Baer H U, Stain S C, Guastella T, Maddern G J, Blumgart L H
Clinic for Visceral and Transplantation Surgery, Inselspital, University of Berne, Switzerland.
HPB Surg. 1993;6(3):189-96; discussion 196-8. doi: 10.1155/1993/82362.

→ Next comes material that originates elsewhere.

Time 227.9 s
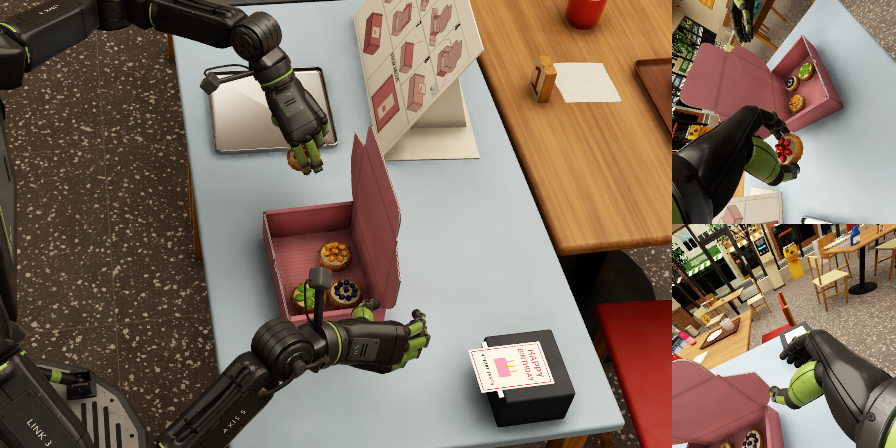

The mortality and morbidity in major hepatic resection is often related to hemorrhage. A high pressure, high velocity water jet has been developed and has been utilized to assist in hepatic parenchymal transection. Sixty-seven major hepatic resections were performed for solid hepatic tumors. The tissue fracture technique was used in 51 patients (76%), and the water jet dissector was used predominantly in 16 patients (24%). The extent of hepatic resection using each technique was similar. The results showed no difference in operative duration (p = .499). The mean estimated blood loss using the water jet was 1386 ml, and tissue fracture technique 2450 ml (p = .217). Transfusion requirements were less in the water jet group (mean 2.0 units) compared to the tissue fracture group (mean 5.2 units); (p = .023). Results obtained with the new water dissector are encouraging. The preliminary results suggest that blood loss may be diminished.
肝大部切除术中的死亡率和发病率常与出血有关。一种高压、高速水刀已被研发出来,并用于辅助肝实质离断。对67例肝脏实性肿瘤患者实施了肝大部切除术。51例患者(76%)采用了组织破碎技术,16例患者(24%)主要使用了水刀分离器。两种技术的肝切除范围相似。结果显示手术时间无差异(p = 0.499)。使用水刀的平均估计失血量为1386 ml,组织破碎技术为2450 ml(p = 0.217)。与组织破碎组(平均5.2单位)相比,水刀组的输血需求量较少(平均2.0单位);(p = 0.023)。新型水刀分离器取得的结果令人鼓舞。初步结果表明失血量可能会减少。